Men are as concerned about relationships as women but from the wealth of books written for older adult women you wouldn't think men exist or have concerns about their relationships with others. They do and I've tried, in the stories written by men and the research I've presented to make this book relevant to men and to women.

I believe that the last third of our lives can be our best years. The people who come into our lives have potential to be the very truest friends we'll ever have. The people we love deeply can add happy and productive years to our lives. In writing this book I'm also aware that many of us have troubled and hurtful relationships with others and I promise to write this book mindful of Bertrand Russell's words that we should all have "unbearable sympathy for the suffering of others," particularly those of us who write books to help others.

4. Treating Worker Dissatisfaction During Economic Change (With Ben Robinson; Elsevier, 2013)

In the current economy, companies and public organizations are expected to respond quickly to changing market needs and ever decreasing funding to stay vibrant. What that means is that organizations constantly reorganize---not just every year but sometimes as frequently as every 6 months. Workers live in a constant state of change that includes new processes, new procedures, new bosses, and new organizational structures where they are often measured on goals that were typically set before the changing economy and then, never modified. As a result, there is very little loyalty to workers who may have been valued in the past. The new emphasis in the workplace is on “what have you done for me lately?” This changing dynamic in the workplace has undoubtedly increased worker dissatisfaction, lowered morale, and often led to burnout in workers who were previously satisfied with their jobs and productive.

To understand how the new dynamic in the workplace has affected workers and productivity, the book will focus on the most current research evaluating worker difficulties as a result of the changing pressures in the workplace and what can be done by workers, managers, HR Professionals, and therapists to reduce the stressors that often result in workers who feel demeaned, misused, overworked, and under constant pressure to perform.

Part one of the book sets the stage with a discussion of the current economic climate and how it impacts the public and private sectors, how organizations react to it, and how the new work climate affects employees. Part Two of the book lays out the most current research on what organizations and workers can do to improve the workplace, reduce stress, and improve worker coping skills and performance. Case studies and guidelines will be used extensively throughout the book. A website will include instruments to measure and provide strategies that address worker satisfaction, morale, loss of compassion, and burnout.

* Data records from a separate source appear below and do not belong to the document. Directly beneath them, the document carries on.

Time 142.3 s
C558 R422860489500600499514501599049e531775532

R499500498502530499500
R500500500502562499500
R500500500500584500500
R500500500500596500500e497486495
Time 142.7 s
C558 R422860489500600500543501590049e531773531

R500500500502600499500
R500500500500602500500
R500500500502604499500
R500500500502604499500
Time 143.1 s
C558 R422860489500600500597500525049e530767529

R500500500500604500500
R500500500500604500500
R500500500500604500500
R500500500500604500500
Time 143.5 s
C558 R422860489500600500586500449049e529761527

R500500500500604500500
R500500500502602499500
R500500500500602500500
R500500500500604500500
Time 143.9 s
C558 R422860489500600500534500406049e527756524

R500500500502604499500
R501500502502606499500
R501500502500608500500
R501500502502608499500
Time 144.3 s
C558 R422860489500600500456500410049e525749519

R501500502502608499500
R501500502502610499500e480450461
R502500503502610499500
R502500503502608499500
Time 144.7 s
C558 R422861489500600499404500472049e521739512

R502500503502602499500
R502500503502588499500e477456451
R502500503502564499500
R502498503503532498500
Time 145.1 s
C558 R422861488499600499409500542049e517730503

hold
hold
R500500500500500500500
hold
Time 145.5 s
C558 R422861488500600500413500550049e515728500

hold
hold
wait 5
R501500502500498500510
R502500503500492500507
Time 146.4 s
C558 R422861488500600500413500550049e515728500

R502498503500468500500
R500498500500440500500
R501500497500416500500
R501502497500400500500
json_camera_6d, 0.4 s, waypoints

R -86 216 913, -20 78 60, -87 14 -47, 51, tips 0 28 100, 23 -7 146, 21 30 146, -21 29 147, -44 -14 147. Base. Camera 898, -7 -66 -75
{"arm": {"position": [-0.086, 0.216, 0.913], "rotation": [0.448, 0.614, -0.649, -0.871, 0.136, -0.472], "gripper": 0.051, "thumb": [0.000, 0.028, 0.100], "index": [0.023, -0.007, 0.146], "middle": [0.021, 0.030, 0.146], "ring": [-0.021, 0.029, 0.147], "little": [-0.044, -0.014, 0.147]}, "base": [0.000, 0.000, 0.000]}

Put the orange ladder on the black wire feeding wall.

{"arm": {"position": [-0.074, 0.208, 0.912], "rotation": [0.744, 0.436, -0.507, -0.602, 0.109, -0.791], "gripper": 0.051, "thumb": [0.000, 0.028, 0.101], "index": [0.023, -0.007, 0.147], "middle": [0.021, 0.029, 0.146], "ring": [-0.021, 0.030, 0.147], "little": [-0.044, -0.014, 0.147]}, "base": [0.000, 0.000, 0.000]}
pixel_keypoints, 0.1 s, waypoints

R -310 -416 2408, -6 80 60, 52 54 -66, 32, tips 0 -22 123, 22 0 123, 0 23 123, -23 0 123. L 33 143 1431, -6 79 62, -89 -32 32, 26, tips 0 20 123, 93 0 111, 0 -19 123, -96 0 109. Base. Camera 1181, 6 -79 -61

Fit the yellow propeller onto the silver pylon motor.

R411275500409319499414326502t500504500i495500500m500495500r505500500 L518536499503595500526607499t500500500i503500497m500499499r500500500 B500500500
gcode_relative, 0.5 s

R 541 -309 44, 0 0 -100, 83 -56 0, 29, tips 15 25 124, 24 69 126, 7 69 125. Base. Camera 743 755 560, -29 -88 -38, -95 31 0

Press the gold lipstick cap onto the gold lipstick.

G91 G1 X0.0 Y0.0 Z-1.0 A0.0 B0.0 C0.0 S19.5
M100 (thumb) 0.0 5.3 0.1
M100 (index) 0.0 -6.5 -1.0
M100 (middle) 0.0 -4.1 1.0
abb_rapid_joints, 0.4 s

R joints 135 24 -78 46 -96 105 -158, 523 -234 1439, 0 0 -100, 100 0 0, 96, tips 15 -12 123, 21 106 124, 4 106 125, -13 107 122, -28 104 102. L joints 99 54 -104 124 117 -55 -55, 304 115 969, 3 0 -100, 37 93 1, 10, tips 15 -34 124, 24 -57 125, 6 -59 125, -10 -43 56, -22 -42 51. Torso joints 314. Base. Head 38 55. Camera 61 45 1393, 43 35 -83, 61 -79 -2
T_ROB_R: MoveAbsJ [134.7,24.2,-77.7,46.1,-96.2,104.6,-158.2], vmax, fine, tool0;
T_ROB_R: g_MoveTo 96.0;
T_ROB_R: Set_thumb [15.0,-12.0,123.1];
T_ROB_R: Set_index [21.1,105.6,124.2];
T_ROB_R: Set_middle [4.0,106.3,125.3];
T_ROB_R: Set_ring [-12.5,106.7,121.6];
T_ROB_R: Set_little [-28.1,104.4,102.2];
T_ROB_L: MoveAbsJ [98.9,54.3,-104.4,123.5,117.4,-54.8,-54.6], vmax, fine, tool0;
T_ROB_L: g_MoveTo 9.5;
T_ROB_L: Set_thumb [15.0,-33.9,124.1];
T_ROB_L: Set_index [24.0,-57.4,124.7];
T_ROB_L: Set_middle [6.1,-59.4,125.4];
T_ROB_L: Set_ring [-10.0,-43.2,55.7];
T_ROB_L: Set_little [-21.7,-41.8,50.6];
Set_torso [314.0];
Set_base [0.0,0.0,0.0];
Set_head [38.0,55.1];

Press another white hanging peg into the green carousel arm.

The authors are social work educators who have managed large organizations and have years of experience as therapists and managers dealing with workplace problems. We write this book because of our concern for the American workforce, which is often underpaid, overworked, under appreciated and, when it comes to unionized workers, ridiculed. We also write the book for managers who often work under tremendous pressure that affects their personal lives and are as subject to stress, unhappiness at work, and burnout as the workers they manage. Downsizing, letting people go, firing workers you’ve known for years…by any name it’s hurtful and all too common in this time of world-wide economic upheaval.

Not everyone who works suffers from many of the problems we discuss in the book, which makes it all the more important that we remember the large number of unemployed workers in America, the many workers who toil in dangerous workplaces, the older workers who get downsized and have no hope of ever finding a new job, the workers whose unemployment has run out, and the new graduates who face unfulfilling futures doing work which neither excites nor inspires them. Their anguish should motivate all of us to open our hearts and minds to new ideas, to new treatment approaches and, in Bertrand Russell’s words, to have “unbearable sympathy for the suffering of others.”